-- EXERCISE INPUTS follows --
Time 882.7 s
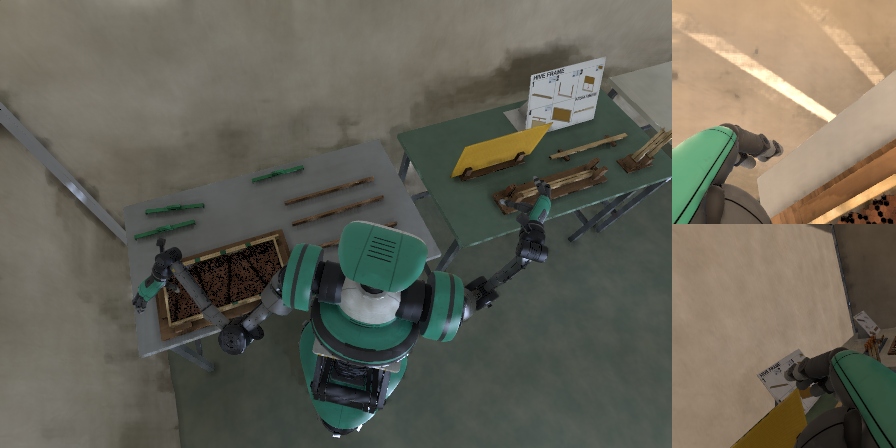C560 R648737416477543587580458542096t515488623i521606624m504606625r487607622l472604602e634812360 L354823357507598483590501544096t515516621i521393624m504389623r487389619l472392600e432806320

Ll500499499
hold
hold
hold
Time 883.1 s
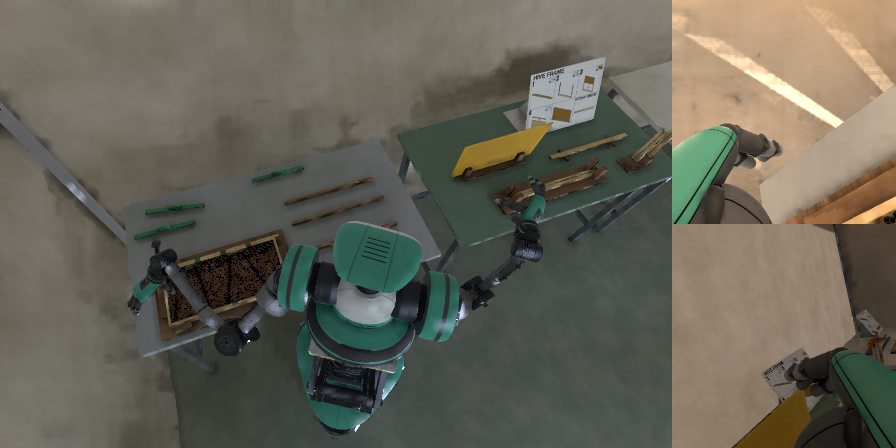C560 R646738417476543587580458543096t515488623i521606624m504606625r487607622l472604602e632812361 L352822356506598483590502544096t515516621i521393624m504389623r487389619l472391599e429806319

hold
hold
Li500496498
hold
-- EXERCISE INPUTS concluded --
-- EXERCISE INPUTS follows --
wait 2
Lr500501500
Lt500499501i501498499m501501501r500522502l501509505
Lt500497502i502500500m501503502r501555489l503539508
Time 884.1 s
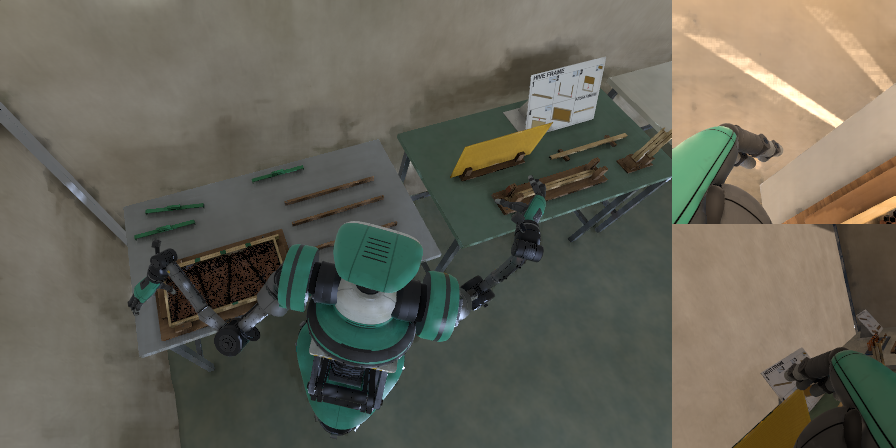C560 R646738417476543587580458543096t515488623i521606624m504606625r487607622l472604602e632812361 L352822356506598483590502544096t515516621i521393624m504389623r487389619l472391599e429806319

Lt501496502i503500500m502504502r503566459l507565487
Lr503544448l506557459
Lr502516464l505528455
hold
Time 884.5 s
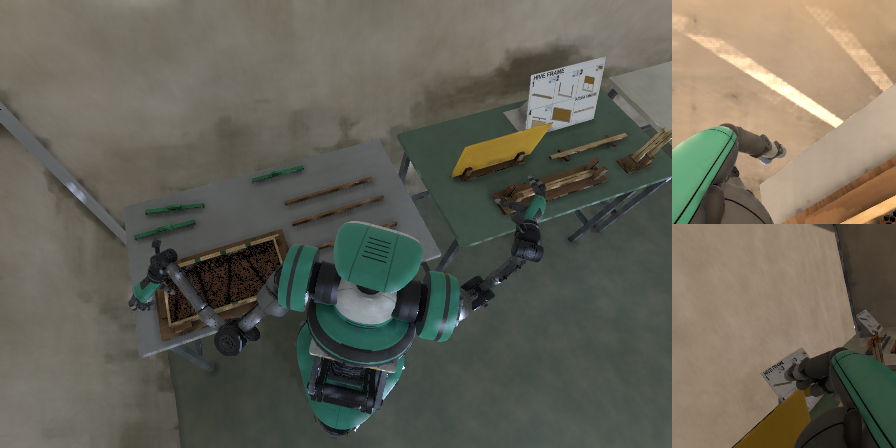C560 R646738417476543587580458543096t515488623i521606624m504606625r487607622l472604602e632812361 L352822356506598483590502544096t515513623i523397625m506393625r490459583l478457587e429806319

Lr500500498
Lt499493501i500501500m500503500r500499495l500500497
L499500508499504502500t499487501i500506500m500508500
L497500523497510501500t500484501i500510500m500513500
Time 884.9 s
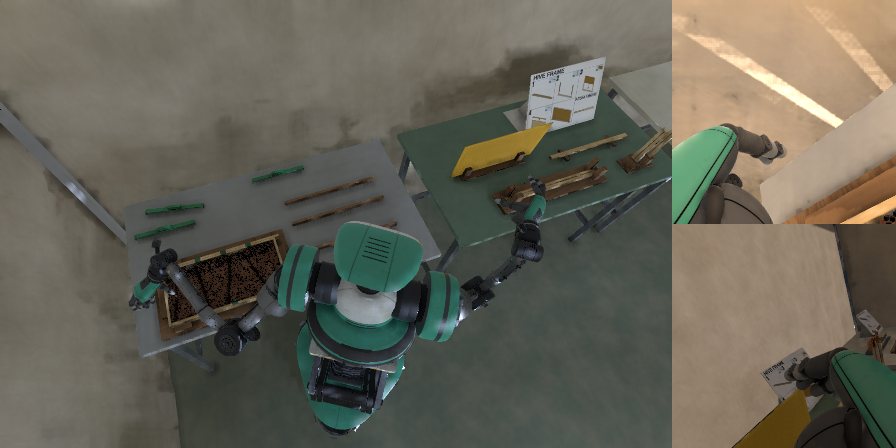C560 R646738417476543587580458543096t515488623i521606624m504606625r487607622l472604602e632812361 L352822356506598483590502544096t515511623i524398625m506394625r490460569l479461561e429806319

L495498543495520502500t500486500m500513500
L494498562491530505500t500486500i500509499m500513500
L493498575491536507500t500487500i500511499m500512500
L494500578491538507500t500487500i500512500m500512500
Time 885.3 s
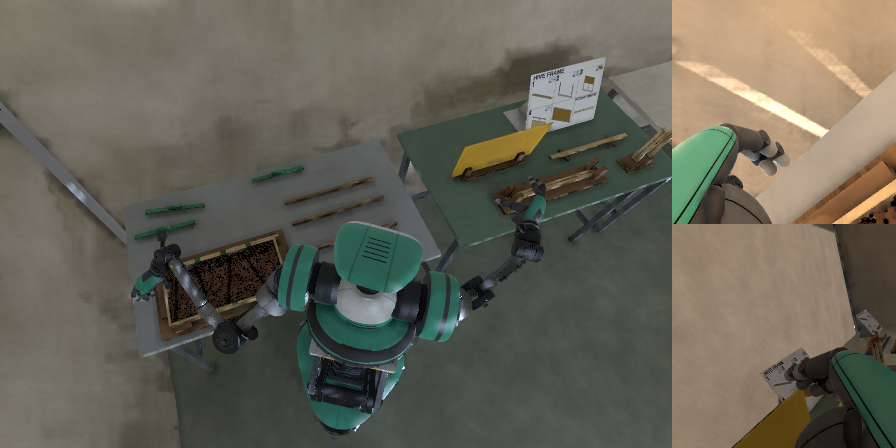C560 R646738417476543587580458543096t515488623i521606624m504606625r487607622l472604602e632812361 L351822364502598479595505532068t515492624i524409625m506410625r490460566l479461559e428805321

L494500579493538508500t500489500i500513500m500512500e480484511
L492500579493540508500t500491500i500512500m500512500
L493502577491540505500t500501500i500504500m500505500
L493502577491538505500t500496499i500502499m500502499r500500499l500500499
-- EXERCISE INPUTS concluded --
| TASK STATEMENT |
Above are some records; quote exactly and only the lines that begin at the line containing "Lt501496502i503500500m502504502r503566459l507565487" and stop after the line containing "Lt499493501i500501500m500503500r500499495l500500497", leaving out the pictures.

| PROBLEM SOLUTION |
Lt501496502i503500500m502504502r503566459l507565487
Lr503544448l506557459
Lr502516464l505528455
hold
Time 884.5 s
C560 R646738417476543587580458543096t515488623i521606624m504606625r487607622l472604602e632812361 L352822356506598483590502544096t515513623i523397625m506393625r490459583l478457587e429806319

Lr500500498
Lt499493501i500501500m500503500r500499495l500500497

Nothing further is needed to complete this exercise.